What is the Web? Probably, most of people would answer: "Web is information". Indeed, despite many alternative uses, such as communicating with friends, playing online games, and selling goods, the primary use of the Web is to satisfy user's information needs. In order to make use of the information of the Web effectively and create tools that help users satisfy their information needs, it is necessary to understand how the information on the Web is organized.
In this project we consider the Web as a set of logical information units, so called compound documents (cDocs), which represent an individual's perception of information entities on the Web. Though a single Web page may be a cDoc itself, often a cDoc consists of multiple Web pages. A typical example of such a cDoc is a web news article, consisting of several html pages. Another example is a set of Web pages describing a subject such as the biology of monarch butterflies, with different pages dedicated to anatomy, sensory systems, life cycle, etc.
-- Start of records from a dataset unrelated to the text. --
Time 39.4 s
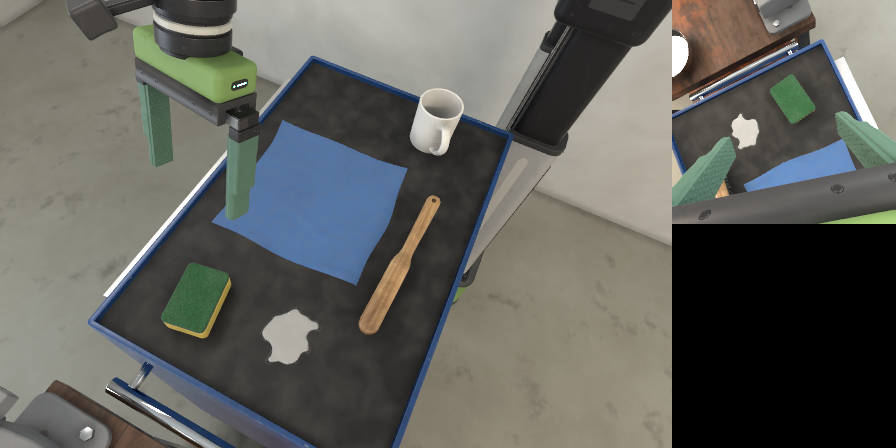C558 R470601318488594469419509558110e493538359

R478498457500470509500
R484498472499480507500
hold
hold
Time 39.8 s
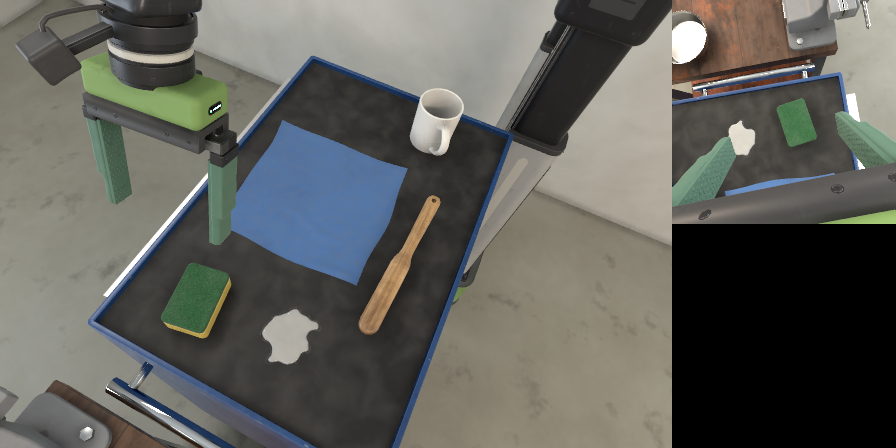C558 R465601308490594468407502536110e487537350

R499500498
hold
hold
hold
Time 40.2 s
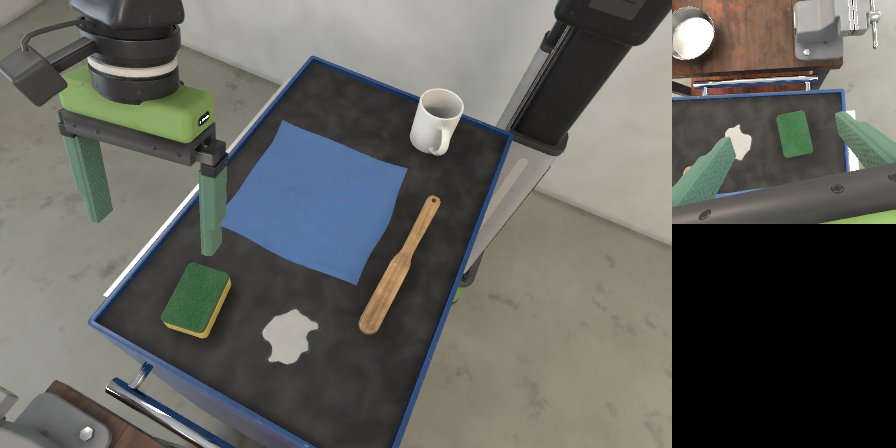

We believe that the ability to identify cDocs would be useful in a number of important applications. It has a potential to improve both recall and precision of the information retrieval on the Web; it can help link analysis algorithms, such as PageRank, to identify links serving solely navigational purpose; it would allow better automatic metadata generation and association for Digital Libraries, and, finally, it can be used as a basis for improved user interfaces.
In this project, we develop methods for automatically identifying the boundaries of cDocs on the Web, utilizing both content features of constituent Web pages, and structural features of the underlying Web graph.